2. Besarnya kredit pajak yang diperboleh adlah setinggi-tingginya sama dengan jumlah
pajak yang dibayar atau terutang di luar negeri, tetapi tidak boleh melebihi jumlah yang
dihitung menurut perbandingan antara penghasilan dari luar negeri dan Penghasilan Kena
Pajak (PKP), atau setinggi-tingginya sama dengan pajak yang terutang atas PKP jika PKP
lebih kecil dari penghasilan luar negeri.

Penghitungan PPh Pasal 24 Jika Terjadi Kerugian Usaha Dalam Negeri.

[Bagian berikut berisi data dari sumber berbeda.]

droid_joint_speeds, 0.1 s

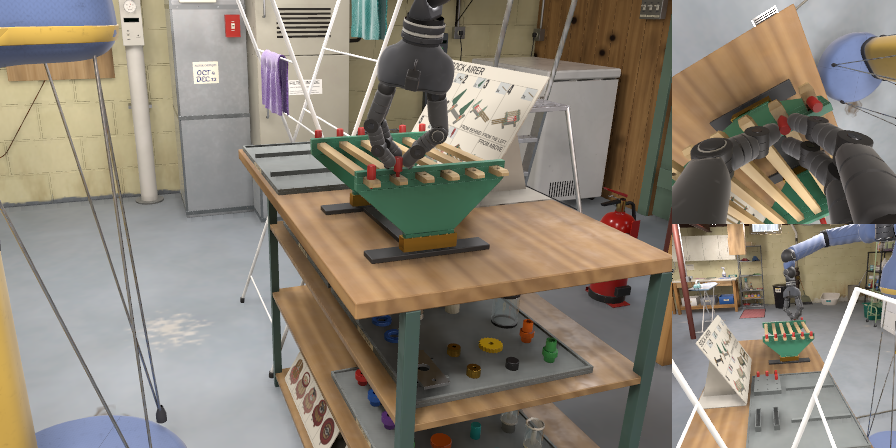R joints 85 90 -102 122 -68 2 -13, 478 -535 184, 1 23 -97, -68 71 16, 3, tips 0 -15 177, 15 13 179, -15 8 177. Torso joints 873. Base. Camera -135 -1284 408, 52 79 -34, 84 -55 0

Jika terjadi kerugian usaha di dalam negeri maka sejumlah kerugian yang diderita tersebut
dapat digabungkan atau dikompensasikan dengan penghasilan yang diterima atau diperboleh
di Indonesia.

Penghitungan PPh Pasal 24 Jika Terjadi Kerugian Usaha Luar Negeri

Jika terjadi kerugian yang diderita di luar negeri maka kerugian tersebut tidak boleh
digabungkan/dikompensasikan dengan penghasilan yang diterima atau diperboleh dari
Indonesia.

Penghitungan PPh Pasal 24 Jika Penghasilan Luar Negeri Berasal dari Beberapa
Negara

Jika diperboleh penghasilan luar negeri yang berasal dari beberapa negara maka besarnya
batas maksimum kredit pajak luar negeri dihitung untuk masing-masing negara.
E. PENGURANGAN/PENGEMBALIAN PPH LUAR NEGERI

Jika terjadi pengurangan atau pengembalian pajak atas penghasilan yang dibayar di luar
negeri, sehingga besarnya pajak yang dapat dikreditkan di Indonesia menjadi lebih kecil
daripada besarnya penghitungan semula, maka selisihnya ditambahkan pada PPh yang
terutang atas seluruh penghasilan Wajib Pajak dalam negeri pada tahun pengurangan atau
pengembalian dilakukan.

F. PEMBETULAN SURAT PEMBERITAHUAN TAHUNAN KARENA PERUBAHAN


PENGHASILAN LUAR NEGERI

Terdapat kemungkinan terjadi koreksi fiscal di luar negeri yang menyebabkan penghasilan
bertambah atau berkurang:

1. Apabila terjadi koreksi fiscal luar negeri yang menyebabkan adanya tambahan
penghasilan luar negeri yang mengakibatkan pajak atas penghasilan terutang di luar
negeri lebih besar daripada yang dilaporkan dalam SPT tahunan.
2. Apabila terjadi koreksi fiscal luar negeri yang menyebabkan adanya ppenurunan
penghasilan luar negeri yang mengakibatkan pajak atas penghasilan terutang di luar
negeri lebih kecil daripada yang dilaporkan dalam SPT tahunan.